Winds are the link between the melting ice and the tropics. The researchers posit that the Arctic Ocean has warmed up so much in the last 20 years that warm, late-summer sea surface air forms powerful convective towers, rising to the stratosphere. When the air falls back toward the equatorial Pacific, it intensifies prevailing east-to-west trade winds that push warm water toward Asia and Oceana, giving birth to a Central Pacific El Niño, a geographically specific variation of the well-documented Pacific warming and cooling cycle that is a key driver of the global climate.
The study found a secondary effect. The atmospheric roller coaster rebounds back north, and may weaken a weather pattern near Alaska that steers Pacific storms toward the West Coast.
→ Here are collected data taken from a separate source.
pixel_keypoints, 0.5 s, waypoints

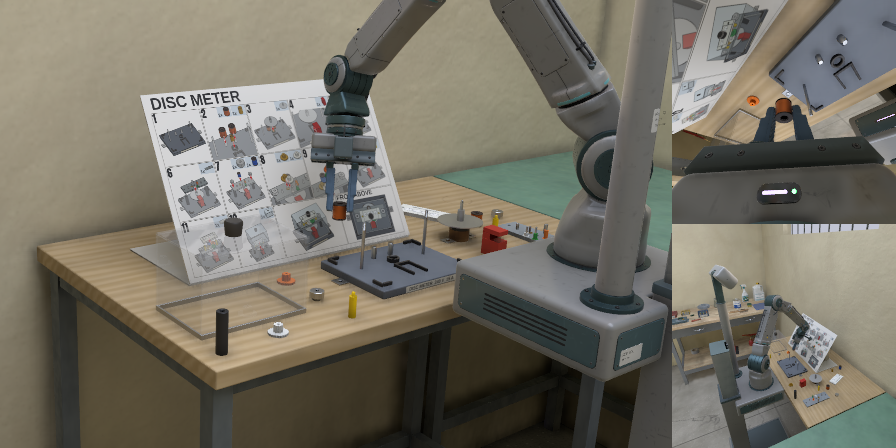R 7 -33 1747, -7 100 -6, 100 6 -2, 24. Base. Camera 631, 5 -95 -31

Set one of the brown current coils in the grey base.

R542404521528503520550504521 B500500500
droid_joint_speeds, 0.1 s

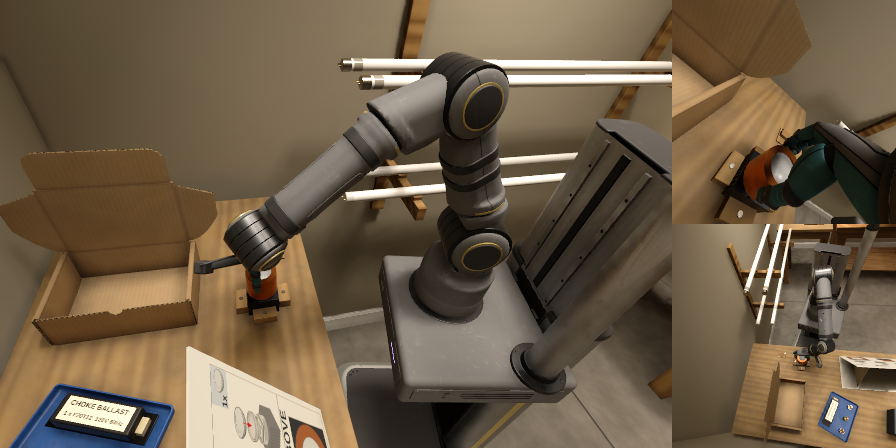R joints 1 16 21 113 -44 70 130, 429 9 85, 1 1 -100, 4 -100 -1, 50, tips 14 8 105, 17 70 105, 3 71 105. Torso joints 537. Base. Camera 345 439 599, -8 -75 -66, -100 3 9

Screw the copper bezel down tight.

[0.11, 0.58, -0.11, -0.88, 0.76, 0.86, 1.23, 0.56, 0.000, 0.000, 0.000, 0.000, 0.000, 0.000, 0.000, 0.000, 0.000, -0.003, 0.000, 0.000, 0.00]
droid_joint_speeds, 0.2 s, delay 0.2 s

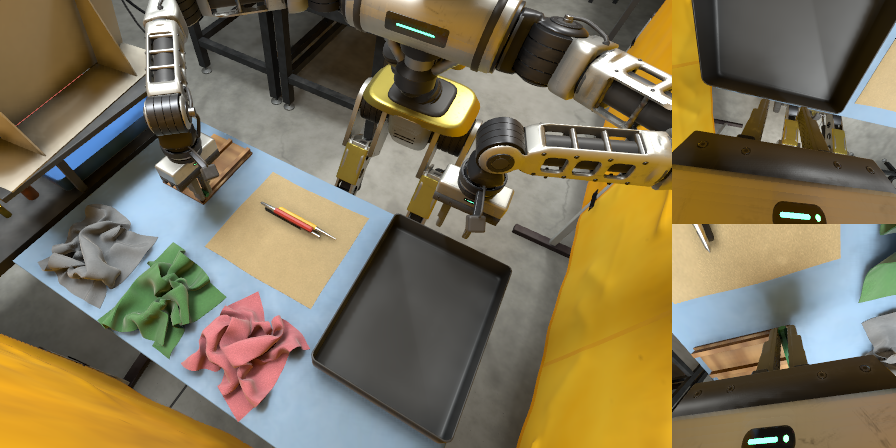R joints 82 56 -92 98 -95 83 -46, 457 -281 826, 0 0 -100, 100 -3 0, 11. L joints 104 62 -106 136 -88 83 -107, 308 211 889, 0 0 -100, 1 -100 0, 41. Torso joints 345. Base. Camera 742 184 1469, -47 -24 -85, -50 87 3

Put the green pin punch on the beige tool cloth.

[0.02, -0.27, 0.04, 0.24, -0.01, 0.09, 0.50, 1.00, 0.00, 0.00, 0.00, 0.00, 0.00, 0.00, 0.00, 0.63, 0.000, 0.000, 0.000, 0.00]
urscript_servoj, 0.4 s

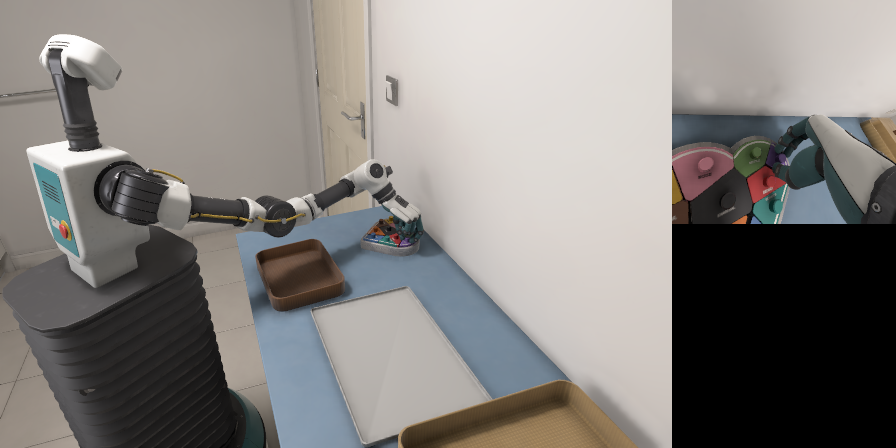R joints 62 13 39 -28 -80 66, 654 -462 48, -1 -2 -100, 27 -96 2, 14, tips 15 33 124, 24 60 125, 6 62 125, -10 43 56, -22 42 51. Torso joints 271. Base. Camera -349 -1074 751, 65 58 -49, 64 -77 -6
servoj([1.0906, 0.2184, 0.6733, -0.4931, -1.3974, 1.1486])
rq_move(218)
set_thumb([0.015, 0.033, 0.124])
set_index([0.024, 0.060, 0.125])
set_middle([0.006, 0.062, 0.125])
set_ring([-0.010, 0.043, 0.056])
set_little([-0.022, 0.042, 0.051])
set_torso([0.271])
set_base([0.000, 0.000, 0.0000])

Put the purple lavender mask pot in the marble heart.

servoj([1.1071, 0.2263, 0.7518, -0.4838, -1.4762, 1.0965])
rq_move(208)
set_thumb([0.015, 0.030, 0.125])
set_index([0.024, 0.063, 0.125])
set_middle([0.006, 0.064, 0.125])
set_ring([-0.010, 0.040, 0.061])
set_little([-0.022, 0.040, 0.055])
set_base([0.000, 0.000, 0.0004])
The new research shows that El Niños forming in the Central Pacific started becoming more frequent at the same time that Arctic sea ice extent started its precipitous decline.
Jennifer Francis, a climate researcher with the Woods Hole Research Center who was not involved in the study, said the findings add to, “a growing body of evidence suggesting that the influence of Arctic sea-ice loss on large-scale wind systems reaches farther than thought, beyond the mid-latitudes and into the tropics.”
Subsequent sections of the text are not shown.